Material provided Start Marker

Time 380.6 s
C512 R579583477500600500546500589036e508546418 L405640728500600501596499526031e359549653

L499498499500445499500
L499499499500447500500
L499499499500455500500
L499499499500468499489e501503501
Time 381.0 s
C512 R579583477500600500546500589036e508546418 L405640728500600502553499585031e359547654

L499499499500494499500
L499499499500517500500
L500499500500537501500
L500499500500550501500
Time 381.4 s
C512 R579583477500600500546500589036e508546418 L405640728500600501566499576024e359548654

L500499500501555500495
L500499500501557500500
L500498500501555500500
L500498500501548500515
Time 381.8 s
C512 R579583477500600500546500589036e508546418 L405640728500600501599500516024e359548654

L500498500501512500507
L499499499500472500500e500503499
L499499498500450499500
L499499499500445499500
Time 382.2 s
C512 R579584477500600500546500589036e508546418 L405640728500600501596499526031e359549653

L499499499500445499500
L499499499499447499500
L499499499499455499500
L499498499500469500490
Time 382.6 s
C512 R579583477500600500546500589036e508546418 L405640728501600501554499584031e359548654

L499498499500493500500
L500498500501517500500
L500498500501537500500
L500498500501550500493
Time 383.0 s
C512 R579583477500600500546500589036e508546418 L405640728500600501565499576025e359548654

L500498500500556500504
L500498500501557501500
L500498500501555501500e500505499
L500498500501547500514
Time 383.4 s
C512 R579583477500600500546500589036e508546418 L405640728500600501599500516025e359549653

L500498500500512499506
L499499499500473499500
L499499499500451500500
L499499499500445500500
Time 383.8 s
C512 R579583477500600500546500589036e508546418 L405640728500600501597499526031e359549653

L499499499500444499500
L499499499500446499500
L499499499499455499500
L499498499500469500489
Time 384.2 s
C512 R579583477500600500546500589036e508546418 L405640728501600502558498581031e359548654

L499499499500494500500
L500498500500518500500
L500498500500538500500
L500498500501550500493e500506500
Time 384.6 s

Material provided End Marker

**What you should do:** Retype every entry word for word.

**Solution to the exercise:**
Time 380.6 s
C512 R579583477500600500546500589036e508546418 L405640728500600501596499526031e359549653

L499498499500445499500
L499499499500447500500
L499499499500455500500
L499499499500468499489e501503501
Time 381.0 s
C512 R579583477500600500546500589036e508546418 L405640728500600502553499585031e359547654

L499499499500494499500
L499499499500517500500
L500499500500537501500
L500499500500550501500
Time 381.4 s
C512 R579583477500600500546500589036e508546418 L405640728500600501566499576024e359548654

L500499500501555500495
L500499500501557500500
L500498500501555500500
L500498500501548500515
Time 381.8 s
C512 R579583477500600500546500589036e508546418 L405640728500600501599500516024e359548654

L500498500501512500507
L499499499500472500500e500503499
L499499498500450499500
L499499499500445499500
Time 382.2 s
C512 R579584477500600500546500589036e508546418 L405640728500600501596499526031e359549653

L499499499500445499500
L499499499499447499500
L499499499499455499500
L499498499500469500490
Time 382.6 s
C512 R579583477500600500546500589036e508546418 L405640728501600501554499584031e359548654

L499498499500493500500
L500498500501517500500
L500498500501537500500
L500498500501550500493
Time 383.0 s
C512 R579583477500600500546500589036e508546418 L405640728500600501565499576025e359548654

L500498500500556500504
L500498500501557501500
L500498500501555501500e500505499
L500498500501547500514
Time 383.4 s
C512 R579583477500600500546500589036e508546418 L405640728500600501599500516025e359549653

L500498500500512499506
L499499499500473499500
L499499499500451500500
L499499499500445500500
Time 383.8 s
C512 R579583477500600500546500589036e508546418 L405640728500600501597499526031e359549653

L499499499500444499500
L499499499500446499500
L499499499499455499500
L499498499500469500489
Time 384.2 s
C512 R579583477500600500546500589036e508546418 L405640728501600502558498581031e359548654

L499499499500494500500
L500498500500518500500
L500498500500538500500
L500498500501550500493e500506500
Time 384.6 s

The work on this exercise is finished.